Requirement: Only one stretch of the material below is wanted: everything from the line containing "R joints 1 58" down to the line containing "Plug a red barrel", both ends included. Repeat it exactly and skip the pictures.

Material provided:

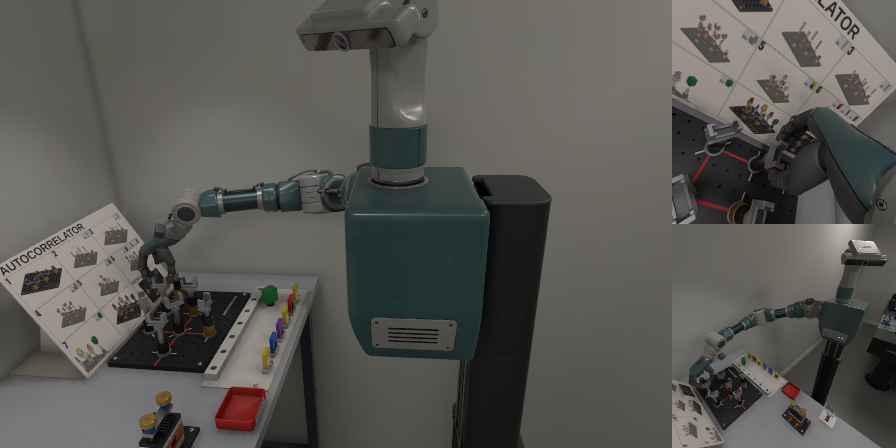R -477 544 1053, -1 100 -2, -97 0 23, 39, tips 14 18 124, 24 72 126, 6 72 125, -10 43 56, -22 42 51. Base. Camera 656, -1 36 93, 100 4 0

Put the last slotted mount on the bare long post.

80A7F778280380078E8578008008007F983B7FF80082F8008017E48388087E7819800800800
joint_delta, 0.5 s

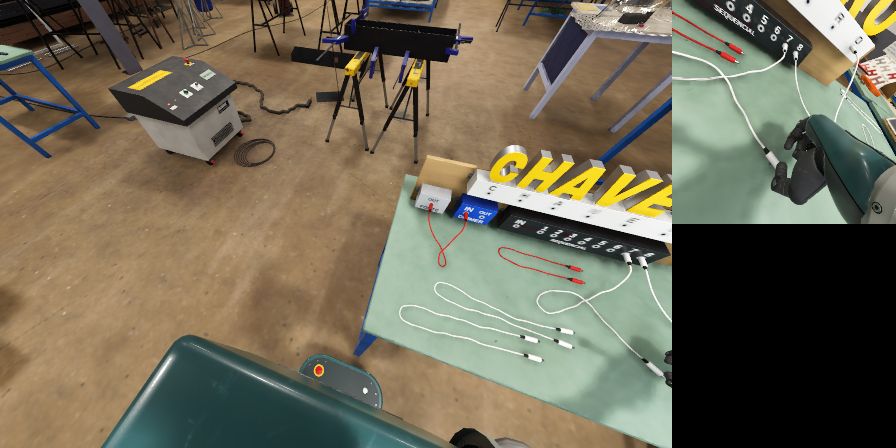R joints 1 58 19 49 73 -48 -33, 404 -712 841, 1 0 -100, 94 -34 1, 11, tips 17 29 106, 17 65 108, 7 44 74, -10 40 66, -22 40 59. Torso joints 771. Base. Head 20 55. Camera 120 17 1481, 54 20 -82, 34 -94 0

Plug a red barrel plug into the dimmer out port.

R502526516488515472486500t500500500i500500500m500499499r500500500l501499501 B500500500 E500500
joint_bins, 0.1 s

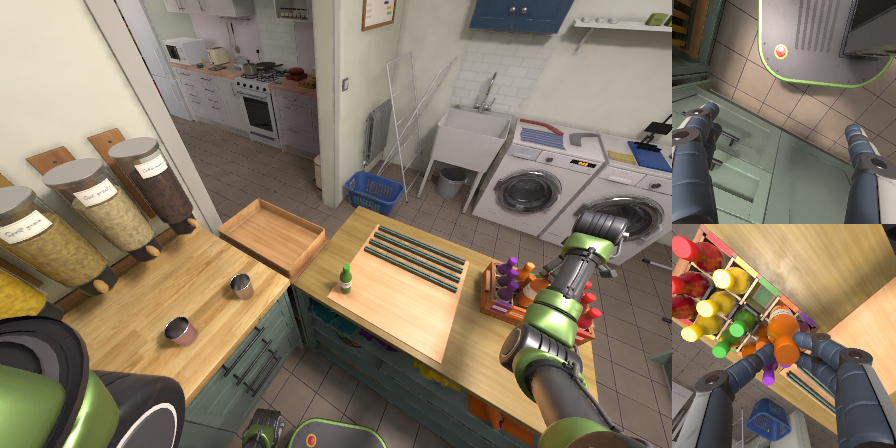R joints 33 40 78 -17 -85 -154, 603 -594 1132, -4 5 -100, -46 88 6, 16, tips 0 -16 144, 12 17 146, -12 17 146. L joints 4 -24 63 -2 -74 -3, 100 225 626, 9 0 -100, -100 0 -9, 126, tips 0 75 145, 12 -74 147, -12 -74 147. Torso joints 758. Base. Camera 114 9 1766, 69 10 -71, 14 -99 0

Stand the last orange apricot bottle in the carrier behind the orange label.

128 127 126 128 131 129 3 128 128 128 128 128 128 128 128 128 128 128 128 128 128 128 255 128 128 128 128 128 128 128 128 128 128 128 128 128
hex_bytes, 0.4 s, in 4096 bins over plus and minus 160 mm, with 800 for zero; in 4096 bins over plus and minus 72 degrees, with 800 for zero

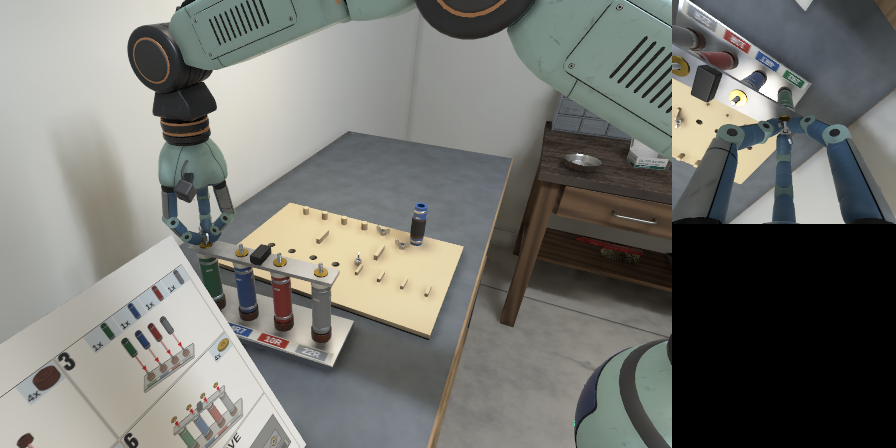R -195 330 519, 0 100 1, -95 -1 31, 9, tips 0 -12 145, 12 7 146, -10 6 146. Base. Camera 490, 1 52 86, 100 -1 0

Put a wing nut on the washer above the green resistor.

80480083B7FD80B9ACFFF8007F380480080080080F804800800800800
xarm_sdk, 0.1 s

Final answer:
R joints 1 58 19 49 73 -48 -33, 404 -712 841, 1 0 -100, 94 -34 1, 11, tips 17 29 106, 17 65 108, 7 44 74, -10 40 66, -22 40 59. Torso joints 771. Base. Head 20 55. Camera 120 17 1481, 54 20 -82, 34 -94 0

Plug a red barrel plug into the dimmer out port.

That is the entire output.